Herbert A. Hauptman and Jerome Karle

for their outstanding achievements in the development of direct methods for the determination of crystal structures

[H. Hauptman][H. Hauptman and the King of Sweden]

Herbert A. Hauptman
Born New York City, 14 February 1917, died 23 October 2011

Hauptman obtained a BS degree in mathematics from the City College of New York (1937) and an MA in mathematics from Columbia University (1939). After the war he commenced a collaboration with Jerome Karle at the Naval Research Laboratory in Washington, D.C. (1947) and at the same time enrolled in the PhD program at the University of Maryland, tackling the phase problem of X-ray crystallography, his doctoral dissertation being entitled "An N-Dimensional Euclidean Algorithm". By 1954 he had received his PhD and he and Dr Karle had laid the foundations of the direct methods in X-ray crystallography. Their 1953 monograph, "Solution of the Phase Problem I. The Centrosymmetric Crystal", contains the main ideas, the most important of which was the introduction of probabilistic methods, in particular the joint probability distributions of several structure factors, as the essential tool for phase determination.

In 1970 he joined the crystallographic group of the Medical Foundation of Buffalo, replacing Dr Dorita Norton as Research Director in 1972. During the early years of this period he formulated the neighborhood principle and extension concept, the latter independently proposed by Giacovazzo under the term "representation theory". These ideas laid the groundwork for the probabilistic theories of the higher order structure invariants and seminvariants which were further developed during the late 1970s by Hauptman and others.
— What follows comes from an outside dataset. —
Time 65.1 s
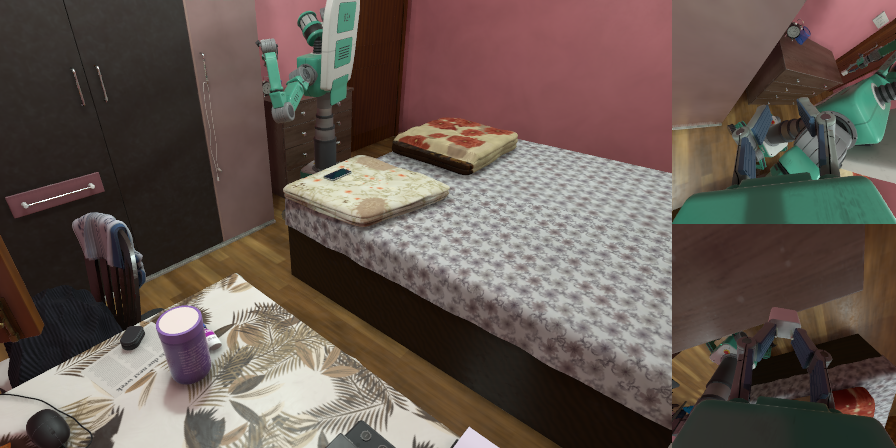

During the 1980s he initiated work on the problem of combining the traditional techniques of direct methods with isomorphous replacement and anomalous dispersion in an attempt to facilitate the solution of macromolecular crystal structures. This work continues to the present time. More recently he formulated the phase problem of X-ray crystallography as a minimal principle in the attempt to strengthen the existing direct methods techniques along with colleagues Charles Weeks, George DeTitta and others.

The Hauptman-Woodward Medical Institute has published an obituary.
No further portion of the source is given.